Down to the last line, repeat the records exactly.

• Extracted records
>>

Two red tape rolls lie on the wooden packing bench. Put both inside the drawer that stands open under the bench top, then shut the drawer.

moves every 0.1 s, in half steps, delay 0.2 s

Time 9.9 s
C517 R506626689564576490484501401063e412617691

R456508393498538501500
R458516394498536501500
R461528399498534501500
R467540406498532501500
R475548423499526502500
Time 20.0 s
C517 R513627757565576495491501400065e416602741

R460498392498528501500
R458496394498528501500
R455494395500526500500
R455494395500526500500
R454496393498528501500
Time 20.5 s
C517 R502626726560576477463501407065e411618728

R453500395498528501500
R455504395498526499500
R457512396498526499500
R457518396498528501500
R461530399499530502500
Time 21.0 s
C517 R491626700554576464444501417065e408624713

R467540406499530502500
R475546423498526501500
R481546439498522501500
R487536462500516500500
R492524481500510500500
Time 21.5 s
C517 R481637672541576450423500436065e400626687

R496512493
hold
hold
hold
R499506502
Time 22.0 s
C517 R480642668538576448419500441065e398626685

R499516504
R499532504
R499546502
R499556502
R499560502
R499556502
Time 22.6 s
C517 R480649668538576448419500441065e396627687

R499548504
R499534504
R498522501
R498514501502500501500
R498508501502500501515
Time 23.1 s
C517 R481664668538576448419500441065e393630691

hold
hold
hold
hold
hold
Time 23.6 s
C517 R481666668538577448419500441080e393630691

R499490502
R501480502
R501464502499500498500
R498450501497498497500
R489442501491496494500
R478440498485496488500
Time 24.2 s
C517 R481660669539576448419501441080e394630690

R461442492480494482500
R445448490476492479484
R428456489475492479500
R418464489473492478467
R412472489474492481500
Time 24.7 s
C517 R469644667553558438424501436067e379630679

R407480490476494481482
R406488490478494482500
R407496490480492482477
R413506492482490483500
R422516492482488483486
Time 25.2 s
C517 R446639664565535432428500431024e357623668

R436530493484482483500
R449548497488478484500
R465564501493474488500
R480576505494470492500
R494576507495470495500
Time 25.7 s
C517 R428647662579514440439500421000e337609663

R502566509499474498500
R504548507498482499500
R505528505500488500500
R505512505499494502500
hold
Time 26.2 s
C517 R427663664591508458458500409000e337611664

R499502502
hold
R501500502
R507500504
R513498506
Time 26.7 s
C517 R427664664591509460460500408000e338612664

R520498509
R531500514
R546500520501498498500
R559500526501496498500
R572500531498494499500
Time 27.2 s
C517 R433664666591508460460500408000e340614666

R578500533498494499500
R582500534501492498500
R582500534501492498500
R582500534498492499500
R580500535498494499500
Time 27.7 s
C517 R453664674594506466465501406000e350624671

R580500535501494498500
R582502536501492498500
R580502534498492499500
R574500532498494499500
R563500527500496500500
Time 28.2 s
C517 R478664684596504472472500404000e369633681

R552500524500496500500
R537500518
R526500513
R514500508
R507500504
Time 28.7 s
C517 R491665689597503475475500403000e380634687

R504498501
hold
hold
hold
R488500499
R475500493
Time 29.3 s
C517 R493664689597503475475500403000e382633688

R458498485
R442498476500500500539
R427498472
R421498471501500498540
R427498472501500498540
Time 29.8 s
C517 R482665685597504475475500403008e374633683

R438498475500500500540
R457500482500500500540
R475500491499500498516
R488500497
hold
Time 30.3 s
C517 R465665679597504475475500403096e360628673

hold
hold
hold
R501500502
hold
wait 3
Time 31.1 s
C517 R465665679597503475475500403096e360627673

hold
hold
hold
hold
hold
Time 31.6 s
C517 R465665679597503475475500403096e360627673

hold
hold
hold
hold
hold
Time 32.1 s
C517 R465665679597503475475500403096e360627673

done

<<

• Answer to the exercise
Two red tape rolls lie on the wooden packing bench. Put both inside the drawer that stands open under the bench top, then shut the drawer.

moves every 0.1 s, in half steps, delay 0.2 s

Time 9.9 s
C517 R506626689564576490484501401063e412617691

R456508393498538501500
R458516394498536501500
R461528399498534501500
R467540406498532501500
R475548423499526502500
Time 20.0 s
C517 R513627757565576495491501400065e416602741

R460498392498528501500
R458496394498528501500
R455494395500526500500
R455494395500526500500
R454496393498528501500
Time 20.5 s
C517 R502626726560576477463501407065e411618728

R453500395498528501500
R455504395498526499500
R457512396498526499500
R457518396498528501500
R461530399499530502500
Time 21.0 s
C517 R491626700554576464444501417065e408624713

R467540406499530502500
R475546423498526501500
R481546439498522501500
R487536462500516500500
R492524481500510500500
Time 21.5 s
C517 R481637672541576450423500436065e400626687

R496512493
hold
hold
hold
R499506502
Time 22.0 s
C517 R480642668538576448419500441065e398626685

R499516504
R499532504
R499546502
R499556502
R499560502
R499556502
Time 22.6 s
C517 R480649668538576448419500441065e396627687

R499548504
R499534504
R498522501
R498514501502500501500
R498508501502500501515
Time 23.1 s
C517 R481664668538576448419500441065e393630691

hold
hold
hold
hold
hold
Time 23.6 s
C517 R481666668538577448419500441080e393630691

R499490502
R501480502
R501464502499500498500
R498450501497498497500
R489442501491496494500
R478440498485496488500
Time 24.2 s
C517 R481660669539576448419501441080e394630690

R461442492480494482500
R445448490476492479484
R428456489475492479500
R418464489473492478467
R412472489474492481500
Time 24.7 s
C517 R469644667553558438424501436067e379630679

R407480490476494481482
R406488490478494482500
R407496490480492482477
R413506492482490483500
R422516492482488483486
Time 25.2 s
C517 R446639664565535432428500431024e357623668

R436530493484482483500
R449548497488478484500
R465564501493474488500
R480576505494470492500
R494576507495470495500
Time 25.7 s
C517 R428647662579514440439500421000e337609663

R502566509499474498500
R504548507498482499500
R505528505500488500500
R505512505499494502500
hold
Time 26.2 s
C517 R427663664591508458458500409000e337611664

R499502502
hold
R501500502
R507500504
R513498506
Time 26.7 s
C517 R427664664591509460460500408000e338612664

R520498509
R531500514
R546500520501498498500
R559500526501496498500
R572500531498494499500
Time 27.2 s
C517 R433664666591508460460500408000e340614666

R578500533498494499500
R582500534501492498500
R582500534501492498500
R582500534498492499500
R580500535498494499500
Time 27.7 s
C517 R453664674594506466465501406000e350624671

R580500535501494498500
R582502536501492498500
R580502534498492499500
R574500532498494499500
R563500527500496500500
Time 28.2 s
C517 R478664684596504472472500404000e369633681

R552500524500496500500
R537500518
R526500513
R514500508
R507500504
Time 28.7 s
C517 R491665689597503475475500403000e380634687

R504498501
hold
hold
hold
R488500499
R475500493
Time 29.3 s
C517 R493664689597503475475500403000e382633688

R458498485
R442498476500500500539
R427498472
R421498471501500498540
R427498472501500498540
Time 29.8 s
C517 R482665685597504475475500403008e374633683

R438498475500500500540
R457500482500500500540
R475500491499500498516
R488500497
hold
Time 30.3 s
C517 R465665679597504475475500403096e360628673

hold
hold
hold
R501500502
hold
wait 3
Time 31.1 s
C517 R465665679597503475475500403096e360627673

hold
hold
hold
hold
hold
Time 31.6 s
C517 R465665679597503475475500403096e360627673

hold
hold
hold
hold
hold
Time 32.1 s
C517 R465665679597503475475500403096e360627673

done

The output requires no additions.